If a transport current I is applied through the electrodes attached to the banks of the slit (azimuthal current flow), vortices are driven by the Magnus force $FM$ in the direction defined by $I×B$⁠. At small B, vortices periodically nucleate at the tube edges, move along the tube, and denucleate at the opposite edges. Due to opposite directions of $FM$ in the upper and bottom half-tubes, the vortices move there in opposite directions. This is distinct from 2D thin films, where the oppositely directed motion occurs for vortices and antivortices. Interestingly, the vortices in both half-tubes nucleate, move, and denucleate synchronously. As a result, superconductor tubes of ∼1 μm radius act as generators of correlated vortex pairs in the frequency range $∼0.1$–10 GHz, and the generation frequency can be tuned via B and R variation.

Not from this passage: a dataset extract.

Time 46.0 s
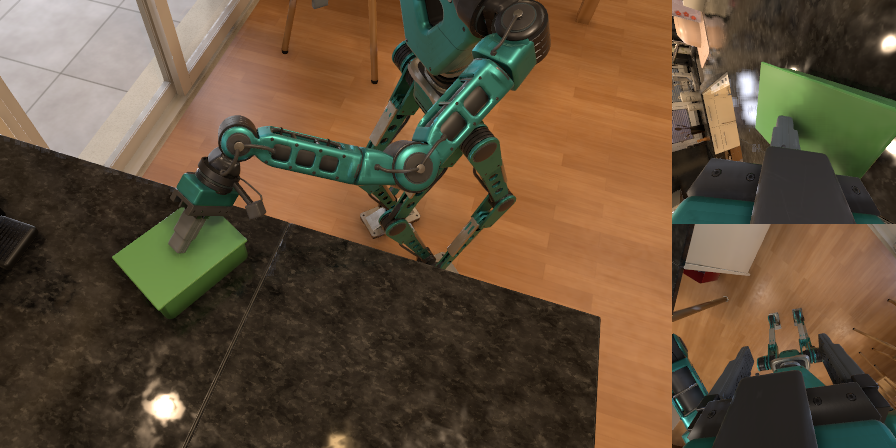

Different regimes of the vortex dynamics are effectively controlled by varying the positions of pinning centers in open tubes.¹¹⁹ The vortex nucleation period reveals branching due to an inhomogeneous distribution of the transport current in microtubes with multiple electrodes.⁹⁵ This allows for vortex removal from certain regions of the superconductor, which is of practical interest, e.g., for suppressing the $1/f$-noise due to hopping of trapped vortices and, thus, for extending the operation regime of superconductor-based sensors to lower frequencies.⁹⁵ With an increase in B, a bifurcation occurs at a certain B value, which corresponds to the appearance of two possible vortex trajectories.¹²⁰ One of the trajectories is characterized by a much faster growth of the time of flight $Δt1$ with the magnetic field, than the other one. The bifurcation of vortex trajectories originates from the complex interplay among the nucleation rate, Magnus force, and intervortex interaction. In summary, open superconductor nanotubes provide highly controllable vortex transmission lines as 3D fluxonic frequency generators with the application potential for quantum computing.¹²⁷ 

At larger B, the vortex pattern consisting of one or a few vortex chains is getting deformed as is more prominent for tubes of larger R. After the nucleation of another vortex at one tube's edge, its motion leads to a shift of all other vortices in the closest-to-slit row until the last vortex in the row denucleates at the opposite edge. At $B<Bcr$⁠, as indicated in Fig. 3(a), there are no vortices in the tubes. At $B>Bcr$⁠, two sets of paths correspond to vortices moving in opposite directions in the two half-tubes. The time of flight $Δt1$ and the period of nucleation of vortices at a given edge point $Δt2$ are rising and decaying functions of B, respectively, effectively controlled by R, see panel 2 in Fig. 3(a). When $Δt1$ is smaller (larger) than $Δt2$⁠, a sparse (dense) vortex dynamics regime occurs [panel 3(4) in Fig. 3(a)]. A transition from the sparse to dense regime takes place at $Btr$ [panel 2 in Fig. 3(a)]. In the case of a few chains, an active chain of paraxially moving vortices is the closest one to the slit edge, while remote-from-slit chains are quasi-static, since the transport current is significantly perturbed there by the circulating currents of the closest-to-slit vortices. This behavior is peculiar to superconductor open tubes and does not occur in planar membranes.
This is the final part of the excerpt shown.